There's also:
>I will, in fact, claim that the difference between a bad programmer and a good one is whether he considers his code or his data structures more important. Bad programmers worry about the code. Good programmers worry about data structures and their relationships.
-- Linus Torvalds
> >I will, in fact, claim that the difference between a bad programmer and a good one is whether he considers his code or his data structures more important. Bad programmers worry about the code. Good programmers worry about data structures and their relationships.
> -- Linus Torvalds
What about programmers
- for whom the code is a data structure?
- who formulate their data structures in a way (e.g. in a very powerful type system) such that all the data structures are code?
- who invent a completely novel way of thinking about computer programs such that in this paradigm both code and data structures are just trivial special cases of some mind-blowing concept ζ of which there exist other special cases that are useful to write powerful programs, but these special cases are completely alien from anything that could be called "code" or "data (structures)", i.e. these programmers don't think/worry about code or data structures, but about ζ?
From what I understand from the vibe coders, they tell a machine what the code should do, but not how it should do it. They leave the important decisions (the shape of data) to an LLM and thus run afoul of this, which is gonna bite them in the ass eventually.
I think this is sometimes a barrier to getting started for me. I know that I need to explore the data structure design in the context of the code that will interact with it and some of that code will be thrown out as the data structure becomes more clear, but still it can be hard to get off the ground when me gut instinct is that the data design isn't right.
This kind of exploration can be a really positive use case for AI I think, like show me a sketch of this design vs that design and let's compare them together.
AI is terrible for this.
My recommendation is to truly learn a functional language and apply it to a real world product. Then you’ll learn how to think about data, in its pure state, and how it is transformed to get from point A to point B. These lessons will make for much cleaner design that will be applicable to imperative languages as well.
Or learn C where you do not have the luxury of using high-level crutches.
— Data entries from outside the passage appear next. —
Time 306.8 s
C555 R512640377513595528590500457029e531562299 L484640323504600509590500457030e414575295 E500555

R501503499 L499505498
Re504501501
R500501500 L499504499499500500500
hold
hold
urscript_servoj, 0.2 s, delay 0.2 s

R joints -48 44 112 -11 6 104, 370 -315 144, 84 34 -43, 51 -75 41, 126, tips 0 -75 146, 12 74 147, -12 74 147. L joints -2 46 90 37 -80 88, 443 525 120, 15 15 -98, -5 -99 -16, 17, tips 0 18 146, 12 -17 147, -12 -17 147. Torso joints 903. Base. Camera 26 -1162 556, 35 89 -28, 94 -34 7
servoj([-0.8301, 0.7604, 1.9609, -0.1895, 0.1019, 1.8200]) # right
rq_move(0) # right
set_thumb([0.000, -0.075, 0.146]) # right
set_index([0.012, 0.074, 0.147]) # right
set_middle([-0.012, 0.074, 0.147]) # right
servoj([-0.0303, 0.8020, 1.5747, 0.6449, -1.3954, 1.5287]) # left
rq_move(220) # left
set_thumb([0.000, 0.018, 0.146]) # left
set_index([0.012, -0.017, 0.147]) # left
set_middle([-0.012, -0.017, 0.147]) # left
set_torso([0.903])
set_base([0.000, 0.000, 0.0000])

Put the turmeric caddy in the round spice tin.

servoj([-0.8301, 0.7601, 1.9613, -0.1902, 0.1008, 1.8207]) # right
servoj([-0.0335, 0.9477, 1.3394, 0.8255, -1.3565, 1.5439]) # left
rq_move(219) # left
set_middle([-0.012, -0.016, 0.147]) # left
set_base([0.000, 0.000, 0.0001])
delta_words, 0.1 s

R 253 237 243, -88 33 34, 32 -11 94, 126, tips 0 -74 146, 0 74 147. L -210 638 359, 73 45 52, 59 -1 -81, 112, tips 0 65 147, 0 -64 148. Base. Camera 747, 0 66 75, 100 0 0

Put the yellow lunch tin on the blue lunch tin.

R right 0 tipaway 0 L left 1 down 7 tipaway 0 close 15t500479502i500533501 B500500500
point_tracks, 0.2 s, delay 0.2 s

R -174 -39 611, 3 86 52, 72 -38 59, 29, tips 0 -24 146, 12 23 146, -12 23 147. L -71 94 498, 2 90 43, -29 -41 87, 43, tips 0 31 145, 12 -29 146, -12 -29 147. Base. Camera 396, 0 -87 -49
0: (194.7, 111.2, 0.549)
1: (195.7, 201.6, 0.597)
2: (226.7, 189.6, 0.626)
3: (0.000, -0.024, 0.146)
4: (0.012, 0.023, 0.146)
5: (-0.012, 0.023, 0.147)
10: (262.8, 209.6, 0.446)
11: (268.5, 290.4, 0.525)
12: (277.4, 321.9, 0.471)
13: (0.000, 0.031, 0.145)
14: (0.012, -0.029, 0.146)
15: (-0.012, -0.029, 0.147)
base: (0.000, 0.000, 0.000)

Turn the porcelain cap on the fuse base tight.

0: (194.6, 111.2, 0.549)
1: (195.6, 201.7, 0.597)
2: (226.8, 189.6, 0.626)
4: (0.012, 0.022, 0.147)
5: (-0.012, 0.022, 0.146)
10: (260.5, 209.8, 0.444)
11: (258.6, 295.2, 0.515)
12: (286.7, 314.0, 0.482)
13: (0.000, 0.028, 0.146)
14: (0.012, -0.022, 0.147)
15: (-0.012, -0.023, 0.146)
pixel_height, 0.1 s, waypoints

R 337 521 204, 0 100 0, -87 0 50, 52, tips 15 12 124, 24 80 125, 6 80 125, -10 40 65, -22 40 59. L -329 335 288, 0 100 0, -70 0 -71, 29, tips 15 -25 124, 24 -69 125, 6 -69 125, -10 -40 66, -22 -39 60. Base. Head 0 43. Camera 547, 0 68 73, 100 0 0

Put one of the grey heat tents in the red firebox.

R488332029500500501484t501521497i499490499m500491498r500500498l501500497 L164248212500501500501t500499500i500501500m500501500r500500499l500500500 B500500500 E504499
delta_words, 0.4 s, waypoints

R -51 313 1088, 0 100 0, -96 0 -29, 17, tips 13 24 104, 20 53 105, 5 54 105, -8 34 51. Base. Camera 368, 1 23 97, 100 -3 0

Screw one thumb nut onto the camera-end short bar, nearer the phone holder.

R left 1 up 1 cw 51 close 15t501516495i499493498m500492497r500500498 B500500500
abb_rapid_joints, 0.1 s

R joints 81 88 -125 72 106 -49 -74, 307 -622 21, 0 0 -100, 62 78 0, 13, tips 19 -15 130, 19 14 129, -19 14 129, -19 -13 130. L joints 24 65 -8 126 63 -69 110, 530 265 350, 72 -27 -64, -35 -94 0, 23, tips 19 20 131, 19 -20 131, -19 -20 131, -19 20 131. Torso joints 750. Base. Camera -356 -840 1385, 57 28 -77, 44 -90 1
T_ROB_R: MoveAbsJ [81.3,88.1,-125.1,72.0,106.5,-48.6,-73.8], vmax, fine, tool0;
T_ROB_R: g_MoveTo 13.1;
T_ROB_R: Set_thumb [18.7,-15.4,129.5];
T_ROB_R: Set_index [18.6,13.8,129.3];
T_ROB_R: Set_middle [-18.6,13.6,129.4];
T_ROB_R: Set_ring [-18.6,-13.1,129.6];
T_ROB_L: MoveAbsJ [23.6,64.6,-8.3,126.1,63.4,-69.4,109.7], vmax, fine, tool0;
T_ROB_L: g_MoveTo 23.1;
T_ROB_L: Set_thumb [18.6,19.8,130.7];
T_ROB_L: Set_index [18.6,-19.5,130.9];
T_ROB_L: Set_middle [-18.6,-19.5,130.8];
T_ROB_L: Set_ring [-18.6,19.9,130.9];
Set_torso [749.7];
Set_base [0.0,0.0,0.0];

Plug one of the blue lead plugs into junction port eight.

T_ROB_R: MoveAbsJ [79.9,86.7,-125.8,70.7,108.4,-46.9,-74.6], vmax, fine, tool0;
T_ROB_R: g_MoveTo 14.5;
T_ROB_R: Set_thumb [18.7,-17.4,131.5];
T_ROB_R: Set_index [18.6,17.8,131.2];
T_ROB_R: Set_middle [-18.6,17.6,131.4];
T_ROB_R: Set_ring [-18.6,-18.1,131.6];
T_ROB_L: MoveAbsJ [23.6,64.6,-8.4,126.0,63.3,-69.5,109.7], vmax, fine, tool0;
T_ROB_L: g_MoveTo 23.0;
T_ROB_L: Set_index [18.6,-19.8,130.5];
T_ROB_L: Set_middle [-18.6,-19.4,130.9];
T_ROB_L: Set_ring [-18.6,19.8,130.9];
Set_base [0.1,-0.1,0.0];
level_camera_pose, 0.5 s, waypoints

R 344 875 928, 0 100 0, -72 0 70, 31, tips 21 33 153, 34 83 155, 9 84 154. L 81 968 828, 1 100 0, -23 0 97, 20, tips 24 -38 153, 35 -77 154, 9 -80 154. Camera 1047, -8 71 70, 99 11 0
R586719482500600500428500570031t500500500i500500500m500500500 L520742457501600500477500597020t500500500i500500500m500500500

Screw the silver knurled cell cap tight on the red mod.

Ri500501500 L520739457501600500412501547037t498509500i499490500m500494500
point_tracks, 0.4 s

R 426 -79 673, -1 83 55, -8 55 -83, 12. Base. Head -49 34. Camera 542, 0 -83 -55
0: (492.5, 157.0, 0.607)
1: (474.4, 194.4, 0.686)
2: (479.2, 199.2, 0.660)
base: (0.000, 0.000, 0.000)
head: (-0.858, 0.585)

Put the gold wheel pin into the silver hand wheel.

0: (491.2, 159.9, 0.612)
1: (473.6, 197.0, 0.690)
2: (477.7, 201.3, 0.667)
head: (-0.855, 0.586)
> This kind of exploration can be a really positive use case for AI I think
Not sure if SoTA codegen models are capable of navigating design space and coming up with optimal solutions. Like for cybersecurity, may be specialized models (like DeepMind's Sec-Gemini), if there are any, might?
I reckon, a programmer who already has learnt about / explored the design space, will be able to prompt more pointedly and evaluate the output qualitatively.
> sometimes a barrier to getting started for me
Plenty great books on the topic (:
Algorithms + Data Structures = Programs (1976), https://en.wikipedia.org/wiki/Algorithms_%2B_Data_Structures...
Yeah key word is exploration. It's not "hey Claude write the design doc for me" but rather, here's two possible directions for how to structure my solution, help me sketch each out a bit further so that I can get a better sense what roadblocks I may hit 50-100 hours into implementation when the cost of changing course is far greater.
That is excellent. I'm putting that in my notes.